A ZenML pipeline is built in a data-centric way. The outputs and inputs of steps define how steps are connected and the order in which they are executed. Each step should be considered as its very own process that reads and writes its inputs and outputs from and to the artifact store. This is where materializers come into play.

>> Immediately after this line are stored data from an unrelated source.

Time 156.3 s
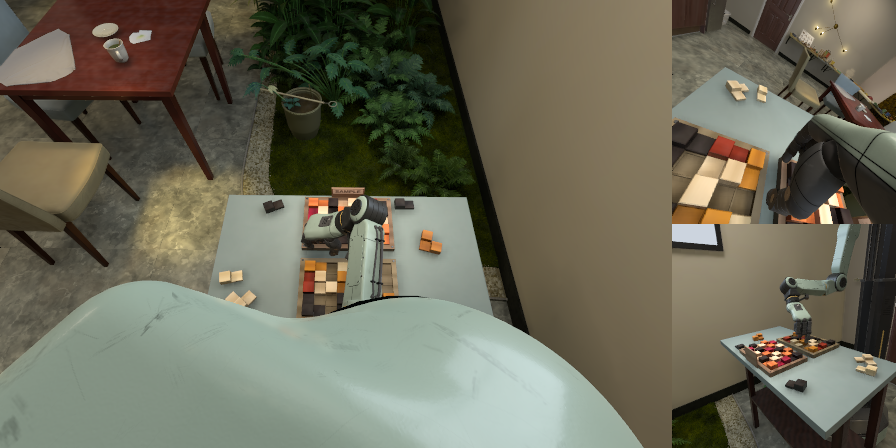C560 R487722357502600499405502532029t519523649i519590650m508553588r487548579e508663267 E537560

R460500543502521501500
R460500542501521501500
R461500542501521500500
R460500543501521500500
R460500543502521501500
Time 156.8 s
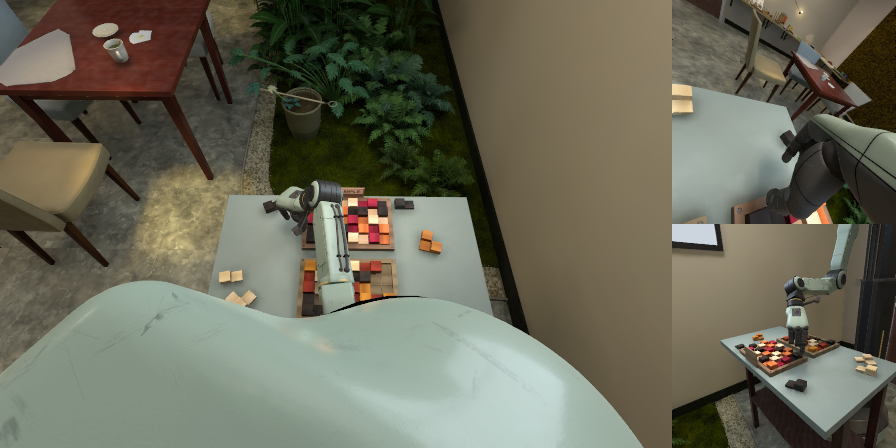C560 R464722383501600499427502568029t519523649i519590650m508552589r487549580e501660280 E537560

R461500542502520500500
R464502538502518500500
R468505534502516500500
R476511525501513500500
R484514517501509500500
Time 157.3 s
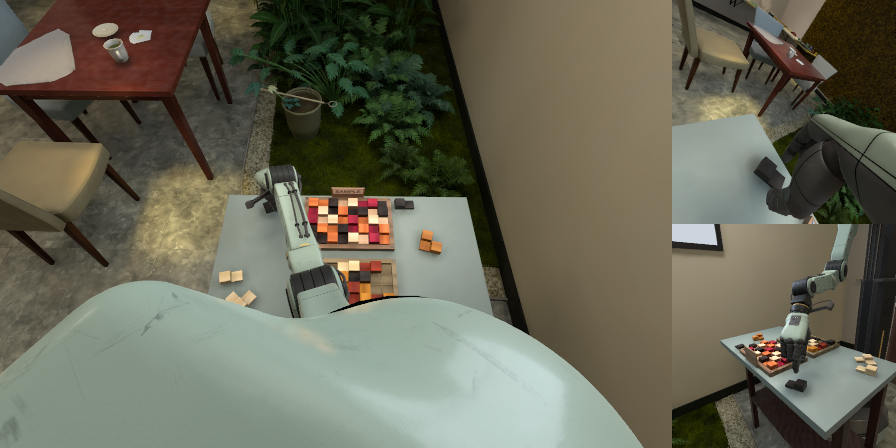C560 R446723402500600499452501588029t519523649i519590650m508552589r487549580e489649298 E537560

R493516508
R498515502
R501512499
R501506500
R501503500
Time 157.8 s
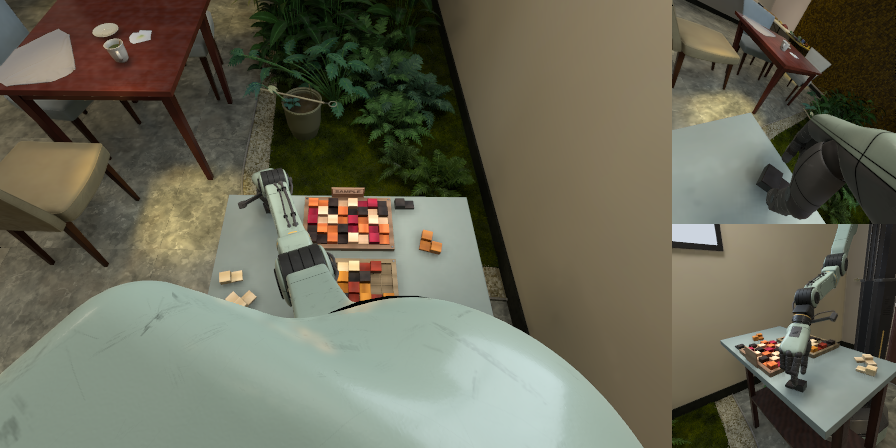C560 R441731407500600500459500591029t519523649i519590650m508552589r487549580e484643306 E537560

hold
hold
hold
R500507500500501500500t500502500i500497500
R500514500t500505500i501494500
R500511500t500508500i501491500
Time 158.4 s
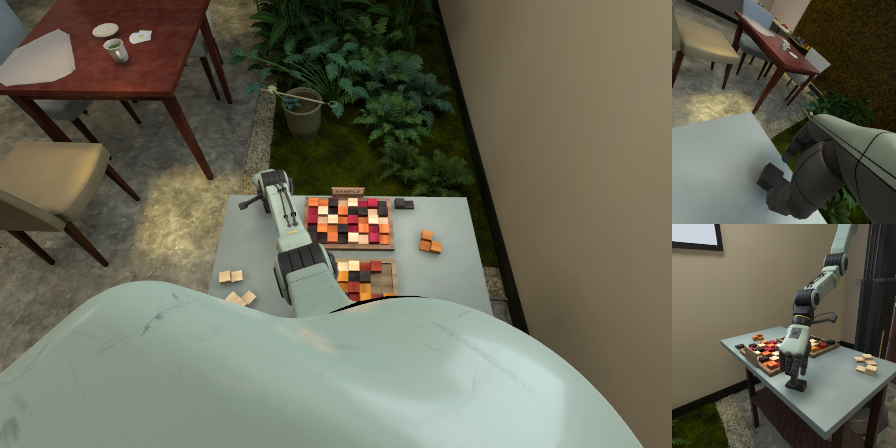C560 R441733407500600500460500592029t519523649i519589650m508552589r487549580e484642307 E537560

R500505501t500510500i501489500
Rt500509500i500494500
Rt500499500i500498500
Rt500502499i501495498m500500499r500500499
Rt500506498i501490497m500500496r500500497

Materializers: Serializing and deserializing your artifacts

A materializer dictates how a given artifact can be written to and retrieved from the artifact store. It contains all serialization and deserialization logic.

What is a materializer?

from typing import Type, Any
from zenml.materializers.base_materializer import BaseMaterializerMeta
class BaseMaterializer(metaclass=BaseMaterializerMeta):
"""Base Materializer to realize artifact data."""
ASSOCIATED_ARTIFACT_TYPES = ()
ASSOCIATED_TYPES = ()
def __init__(self, artifact: "BaseArtifact"):
"""Initializes a materializer with the given artifact."""
self.artifact = artifact
def handle_input(self, data_type: Type[Any]) -> Any:
"""Write logic here to handle input of the step function.
Args:
data_type: What type the input should be materialized as.
Returns:
Any object that is to be passed into the relevant artifact in the
step.
"""
# read from self.artifact.uri
...
def handle_return(self, data: Any) -> None:
"""Write logic here to handle return of the step function.
Args:
data: Any object that is specified as an input artifact of the step.
"""
# write `data` to self.artifact.uri
...
Above you can see the basic definition of the BaseMaterializer. All other materializers inherit from this class, and this class defines the interface of all materializers.
Each materializer has an artifact object. The most important property of an artifact object is the uri. The uri is created by ZenML at pipeline run time and points to the directory of a file system (the artifact store).
The handle_input and handle_return functions are important.
  • handle_input is responsible for reading the artifact from the artifact store.
  • handle_return is responsible for writing the artifact to the artifact store.
Each materializer has ASSOCIATED_TYPES and ASSOCIATED_ARTIFACT_TYPES.
  • ASSOCIATED_TYPES is the data type that is being stored. ZenML uses this information to call the right materializer at the right time. i.e. If a ZenML step returns a pd.DataFrame, ZenML will try to find any materializer that has pd.DataFrame (or its subclasses) in its ASSOCIATED_TYPES.
  • ASSOCIATED_ARTIFACT_TYPES simply define what type of artifacts are being stored. This can be DataArtifact, StatisticsArtifact, DriftArtifact, etc. This is simply a tag to query certain artifact types in the post-execution workflow.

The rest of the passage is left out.